‘In the name of Mabo, put royalties to work’: new Mabo Centre’s reform push
Billions in resource royalties could be unlocked from native title charitable trusts and used for Indigenous economic development projects as part of reforms driven by the newly created Mabo Centre.
Billions in resource royalties could be unlocked from native title charitable trusts and used for Indigenous economic development projects across Australia’s north as part of ambitious reforms driven by the newly created Mabo Centre.
Industry and traditional owner groups see the Mabo Centre as the right alliance to push for legal and policy changes to address “desperate economic and social need of remote and rural Aboriginal and Torres Strait Islander communities that is recognised across the political spectrum”. Iron ore giant Rio Tinto Rio Tinto supports the centre as a founding partner.
The centre will launch in Perth on Tuesday with the aim of finding ways around obstacles that prevent native title holders from creating wealth from their land and sea rights.
One priority is long-wanted changes to tax rules and other laws governing charitable trusts that hold royalties from massive mining and resource projects on behalf of traditional owners. How those trusts can be used is tightly constrained. The Mabo Centre will lobby for the creation of a vehicle that has charitable standing but is committed to undertake economic development activity. In return, the new body would be subject to much greater scrutiny than existing Aboriginal organisations under the umbrella of the Office of the Registrar of Indigenous Corporations.
Mabo Centre co-chairs Marcia Langton, the esteemed Indigenous researcher and University of Melbourne associate provost, National Native Title Council chief executive Jamie Lowe, and Paul Kofman, dean of economics and finance at the University of Melbourne, will launch the Mabo Centre with artist Gail Mabo. Ms Mabo’s father, Eddie Koiko Mabo, was a gardener at James Cook University when he led the High Court case that resulted in the nation’s native title laws.
Professor Langton and Mr Lowe write in an essay in The Australian on Tuesday that some reforms are now overdue.
“After 32 years of native title, it’s time to bring about effective change in the administration of native title. Doing so will create an environment that improves the economic potential and status of traditional owners,” Professor Langton and Mr Lowe write.
“It is irrefutable that native title negotiations have led to the delivery of thousands of projects on native title land over several decades now. Despite this success, government and industry leaders remain ambivalent about the role and status of traditional owners and their organisations.
“This ambivalence is part of the cause of the desperate economic and social need of remote and rural Aboriginal and Torres Strait Islander communities that is recognised across the political spectrum. Gaps in life expectancy, wellbeing and economic status can be effectively addressed by some long-overdue reforms.”
Ms Mabo sees Western Australia as the right place to launch the Mabo Centre, given native title rights apply so broadly in the mining state. However, the Mabo Centre’s research and work would benefit traditional owners across Australia.

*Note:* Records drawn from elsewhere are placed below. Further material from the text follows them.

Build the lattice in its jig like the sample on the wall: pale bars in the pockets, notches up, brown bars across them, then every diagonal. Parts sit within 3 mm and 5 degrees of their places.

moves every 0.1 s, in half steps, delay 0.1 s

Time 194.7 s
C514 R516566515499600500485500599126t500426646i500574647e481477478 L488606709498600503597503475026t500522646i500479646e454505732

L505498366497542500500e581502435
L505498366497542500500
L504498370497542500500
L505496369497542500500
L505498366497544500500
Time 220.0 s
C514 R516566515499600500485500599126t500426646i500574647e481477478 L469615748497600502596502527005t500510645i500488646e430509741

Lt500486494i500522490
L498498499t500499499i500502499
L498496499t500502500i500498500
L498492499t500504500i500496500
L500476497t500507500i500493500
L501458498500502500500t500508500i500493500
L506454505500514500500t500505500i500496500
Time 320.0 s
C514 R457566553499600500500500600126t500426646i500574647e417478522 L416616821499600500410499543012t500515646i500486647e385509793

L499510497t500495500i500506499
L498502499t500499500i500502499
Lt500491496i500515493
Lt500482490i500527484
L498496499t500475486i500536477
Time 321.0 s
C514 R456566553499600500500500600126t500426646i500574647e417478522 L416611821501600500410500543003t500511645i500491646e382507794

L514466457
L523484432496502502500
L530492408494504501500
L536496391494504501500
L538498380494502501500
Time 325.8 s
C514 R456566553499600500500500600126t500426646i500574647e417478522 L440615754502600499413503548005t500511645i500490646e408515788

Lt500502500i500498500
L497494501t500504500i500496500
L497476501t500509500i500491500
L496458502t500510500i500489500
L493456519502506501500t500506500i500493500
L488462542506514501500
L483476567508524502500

“Through winning the case, Dad gave the right for all First Australians to celebrate those things we hold most dear to us,” Ms Mabo said. “To bring back our voices. To bring back our culture. To bring back strength to the proud people that we are.”
Ms Mabo told The Australian on Monday that she was now older than her father was when he died in 1992 aged 55. As she approaches her 60th birthday, she sometimes thinks about what his contribution might have been had he lived longer.
“I feel like I am just hitting my stride now. I know he would have done more,” she said.
It is one reason why she was happy for the Mabo Centre to take her father’s name and continue the work he started. She is a founding member of its advisory board.
The Mabo Centre’s third co-chair is Professor Kofman, a consultant for the European Options Exchange, the New York Board of Trade, Dutch investment banks and the Australian Office of Financial Markets. Professor Kofman is the Sidney Myer Chair of Commerce at the University of Melbourne. Supporters say the Mabo Centre brings intellectual heft and a much-needed co-ordinated approach to the reforms long understood to be necessary.
For example, industry groups such as the Minerals Council of Australia and traditional owners represented by the National Native Title Council agree that one way to unlock royalties money from native title trusts is to create a new category of corporation called an Indigenous Community Development Corporation. It would have charitable status but could take on commercial projects with the aim of lifting its Aboriginal members out of poverty and creating generational wealth.
The push for this reform comes as the Albanese government makes jobs and economic development the centre of its Indigenous affairs policy. There is bipartisan support for at least one of the economic measures unveiled by Indigenous Australians Minister Malarndirri McCarthy since she became minister last July – the expansion of the commonwealth’s Indigenous procurement policy. That policy, created by the Coalition, has awarded $10bn in government contracts to Indigenous businesses since 2015.
Professor Langton and Mr Lowe write in The Australian that the nation is at a crossroads “where the needs of Aboriginal traditional owners and the economy meet”. “Charting a way forward that encompasses respect for Aboriginal traditional owner rights and the need to develop the economy is the key task being addressed by the new Mabo Centre,” they write.